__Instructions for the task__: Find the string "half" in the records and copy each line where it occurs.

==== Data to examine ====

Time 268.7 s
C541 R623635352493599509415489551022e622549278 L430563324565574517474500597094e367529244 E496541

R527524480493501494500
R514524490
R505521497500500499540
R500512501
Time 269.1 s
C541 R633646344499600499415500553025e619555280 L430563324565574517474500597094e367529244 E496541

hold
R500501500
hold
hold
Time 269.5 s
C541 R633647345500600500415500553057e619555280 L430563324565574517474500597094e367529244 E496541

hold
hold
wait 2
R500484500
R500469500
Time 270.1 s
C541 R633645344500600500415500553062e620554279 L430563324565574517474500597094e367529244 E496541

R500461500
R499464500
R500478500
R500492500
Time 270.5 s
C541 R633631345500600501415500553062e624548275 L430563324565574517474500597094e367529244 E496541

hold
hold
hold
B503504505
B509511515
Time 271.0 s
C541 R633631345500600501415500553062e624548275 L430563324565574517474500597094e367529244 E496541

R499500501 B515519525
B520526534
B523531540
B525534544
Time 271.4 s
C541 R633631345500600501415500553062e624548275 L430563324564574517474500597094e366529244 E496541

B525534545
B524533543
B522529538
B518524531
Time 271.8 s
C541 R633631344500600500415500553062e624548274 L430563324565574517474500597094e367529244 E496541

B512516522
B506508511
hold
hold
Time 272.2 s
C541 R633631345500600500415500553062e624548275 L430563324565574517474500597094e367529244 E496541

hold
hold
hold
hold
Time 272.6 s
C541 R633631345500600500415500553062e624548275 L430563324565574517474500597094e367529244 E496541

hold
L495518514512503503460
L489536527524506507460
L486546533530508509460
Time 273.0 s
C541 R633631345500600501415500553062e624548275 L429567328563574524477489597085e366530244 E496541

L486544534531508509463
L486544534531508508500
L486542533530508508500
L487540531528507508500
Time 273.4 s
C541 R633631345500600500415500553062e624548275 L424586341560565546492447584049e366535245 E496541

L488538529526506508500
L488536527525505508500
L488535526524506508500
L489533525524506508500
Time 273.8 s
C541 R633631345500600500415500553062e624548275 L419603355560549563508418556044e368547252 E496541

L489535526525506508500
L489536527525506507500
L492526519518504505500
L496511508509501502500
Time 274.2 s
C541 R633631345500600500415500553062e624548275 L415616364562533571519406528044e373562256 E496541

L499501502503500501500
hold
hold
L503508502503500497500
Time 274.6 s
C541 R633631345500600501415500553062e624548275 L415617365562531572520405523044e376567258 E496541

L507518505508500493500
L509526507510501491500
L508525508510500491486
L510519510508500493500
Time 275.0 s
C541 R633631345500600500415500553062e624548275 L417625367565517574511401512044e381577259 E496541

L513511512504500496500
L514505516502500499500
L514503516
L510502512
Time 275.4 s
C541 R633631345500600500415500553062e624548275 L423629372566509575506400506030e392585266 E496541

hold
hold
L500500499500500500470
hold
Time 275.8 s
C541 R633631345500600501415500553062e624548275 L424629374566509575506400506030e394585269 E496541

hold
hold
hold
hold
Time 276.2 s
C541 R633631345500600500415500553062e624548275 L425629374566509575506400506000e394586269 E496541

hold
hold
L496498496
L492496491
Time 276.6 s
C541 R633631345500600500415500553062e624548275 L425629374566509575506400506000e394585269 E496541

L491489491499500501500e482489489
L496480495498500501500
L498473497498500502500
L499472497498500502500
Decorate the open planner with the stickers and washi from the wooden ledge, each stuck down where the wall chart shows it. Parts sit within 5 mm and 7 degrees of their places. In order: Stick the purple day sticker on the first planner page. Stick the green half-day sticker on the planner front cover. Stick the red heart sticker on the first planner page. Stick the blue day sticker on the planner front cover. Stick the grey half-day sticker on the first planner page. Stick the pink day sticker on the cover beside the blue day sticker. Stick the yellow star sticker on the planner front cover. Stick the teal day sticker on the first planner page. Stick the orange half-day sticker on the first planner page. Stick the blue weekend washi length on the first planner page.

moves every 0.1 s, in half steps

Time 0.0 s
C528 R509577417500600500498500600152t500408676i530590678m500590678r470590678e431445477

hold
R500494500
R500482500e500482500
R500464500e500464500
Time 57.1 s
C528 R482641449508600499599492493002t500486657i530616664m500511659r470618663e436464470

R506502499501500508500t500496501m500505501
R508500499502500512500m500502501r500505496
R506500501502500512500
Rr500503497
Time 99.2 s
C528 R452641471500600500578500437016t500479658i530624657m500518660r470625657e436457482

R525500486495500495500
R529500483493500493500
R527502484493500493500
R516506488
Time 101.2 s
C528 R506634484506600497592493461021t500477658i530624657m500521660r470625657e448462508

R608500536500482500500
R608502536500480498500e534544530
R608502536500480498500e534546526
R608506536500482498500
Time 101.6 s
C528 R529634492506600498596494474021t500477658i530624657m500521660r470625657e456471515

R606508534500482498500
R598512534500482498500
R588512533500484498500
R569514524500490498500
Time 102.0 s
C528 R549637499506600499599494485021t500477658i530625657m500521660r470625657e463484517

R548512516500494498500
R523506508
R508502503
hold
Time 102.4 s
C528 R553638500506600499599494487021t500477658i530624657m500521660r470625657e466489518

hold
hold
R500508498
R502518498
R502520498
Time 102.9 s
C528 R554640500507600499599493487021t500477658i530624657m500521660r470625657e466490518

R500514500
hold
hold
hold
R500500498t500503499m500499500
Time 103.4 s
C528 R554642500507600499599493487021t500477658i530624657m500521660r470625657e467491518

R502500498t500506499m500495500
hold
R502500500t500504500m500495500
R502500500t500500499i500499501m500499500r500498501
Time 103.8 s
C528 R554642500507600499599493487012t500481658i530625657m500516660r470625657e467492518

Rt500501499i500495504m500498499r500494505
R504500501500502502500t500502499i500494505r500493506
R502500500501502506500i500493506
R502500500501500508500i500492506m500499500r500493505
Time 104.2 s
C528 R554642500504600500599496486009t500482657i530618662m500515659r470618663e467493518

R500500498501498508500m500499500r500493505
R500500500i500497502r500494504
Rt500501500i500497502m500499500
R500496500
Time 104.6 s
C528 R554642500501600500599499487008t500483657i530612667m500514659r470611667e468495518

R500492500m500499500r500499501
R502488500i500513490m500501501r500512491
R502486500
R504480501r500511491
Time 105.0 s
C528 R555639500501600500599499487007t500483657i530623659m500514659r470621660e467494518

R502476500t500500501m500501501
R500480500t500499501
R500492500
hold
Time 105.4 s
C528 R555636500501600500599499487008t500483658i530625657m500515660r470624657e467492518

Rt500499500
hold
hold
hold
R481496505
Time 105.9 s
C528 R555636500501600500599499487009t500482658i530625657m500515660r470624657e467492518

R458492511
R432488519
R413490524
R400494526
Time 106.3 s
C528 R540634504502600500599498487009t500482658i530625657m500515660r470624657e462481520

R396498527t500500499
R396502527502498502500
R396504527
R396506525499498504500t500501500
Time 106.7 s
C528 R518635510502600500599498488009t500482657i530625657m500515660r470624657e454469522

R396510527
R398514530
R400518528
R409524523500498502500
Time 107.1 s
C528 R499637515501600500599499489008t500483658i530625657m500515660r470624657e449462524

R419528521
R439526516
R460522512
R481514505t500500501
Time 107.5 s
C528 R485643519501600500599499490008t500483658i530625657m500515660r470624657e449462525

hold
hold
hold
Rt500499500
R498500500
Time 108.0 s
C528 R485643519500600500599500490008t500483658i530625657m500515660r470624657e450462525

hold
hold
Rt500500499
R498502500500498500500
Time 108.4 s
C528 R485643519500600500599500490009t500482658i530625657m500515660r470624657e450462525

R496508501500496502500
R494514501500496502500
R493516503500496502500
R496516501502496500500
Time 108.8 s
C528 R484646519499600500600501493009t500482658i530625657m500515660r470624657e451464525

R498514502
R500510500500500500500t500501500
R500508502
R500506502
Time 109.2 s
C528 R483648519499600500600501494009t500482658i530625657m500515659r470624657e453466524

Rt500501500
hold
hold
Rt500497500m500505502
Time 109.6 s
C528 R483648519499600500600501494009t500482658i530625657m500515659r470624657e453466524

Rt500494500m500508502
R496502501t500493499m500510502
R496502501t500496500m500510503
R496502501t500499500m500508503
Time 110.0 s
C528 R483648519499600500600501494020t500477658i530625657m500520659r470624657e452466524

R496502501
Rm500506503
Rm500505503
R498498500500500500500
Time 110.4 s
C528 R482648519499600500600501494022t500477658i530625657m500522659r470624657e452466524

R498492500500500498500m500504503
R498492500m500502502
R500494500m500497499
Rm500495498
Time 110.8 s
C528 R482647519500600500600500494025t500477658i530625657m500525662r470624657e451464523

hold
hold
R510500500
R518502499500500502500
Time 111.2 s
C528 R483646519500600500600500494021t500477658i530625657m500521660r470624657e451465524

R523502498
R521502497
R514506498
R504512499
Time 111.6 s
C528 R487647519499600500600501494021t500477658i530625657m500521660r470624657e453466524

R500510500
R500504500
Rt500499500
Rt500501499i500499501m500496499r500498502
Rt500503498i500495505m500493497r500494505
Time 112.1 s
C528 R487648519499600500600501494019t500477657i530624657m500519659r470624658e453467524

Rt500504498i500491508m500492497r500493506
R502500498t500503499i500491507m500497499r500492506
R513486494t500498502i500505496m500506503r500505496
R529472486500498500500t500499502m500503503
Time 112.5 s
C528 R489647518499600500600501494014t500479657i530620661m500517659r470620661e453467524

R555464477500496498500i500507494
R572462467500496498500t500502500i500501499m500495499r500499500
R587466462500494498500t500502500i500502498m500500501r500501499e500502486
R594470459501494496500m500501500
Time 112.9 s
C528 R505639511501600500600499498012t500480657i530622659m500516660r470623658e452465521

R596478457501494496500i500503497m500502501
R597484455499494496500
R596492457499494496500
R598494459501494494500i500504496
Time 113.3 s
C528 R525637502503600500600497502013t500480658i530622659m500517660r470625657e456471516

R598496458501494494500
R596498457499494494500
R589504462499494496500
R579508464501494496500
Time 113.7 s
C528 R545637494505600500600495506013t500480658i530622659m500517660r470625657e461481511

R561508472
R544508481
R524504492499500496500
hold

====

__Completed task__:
Decorate the open planner with the stickers and washi from the wooden ledge, each stuck down where the wall chart shows it. Parts sit within 5 mm and 7 degrees of their places. In order: Stick the purple day sticker on the first planner page. Stick the green half-day sticker on the planner front cover. Stick the red heart sticker on the first planner page. Stick the blue day sticker on the planner front cover. Stick the grey half-day sticker on the first planner page. Stick the pink day sticker on the cover beside the blue day sticker. Stick the yellow star sticker on the planner front cover. Stick the teal day sticker on the first planner page. Stick the orange half-day sticker on the first planner page. Stick the blue weekend washi length on the first planner page.
moves every 0.1 s, in half steps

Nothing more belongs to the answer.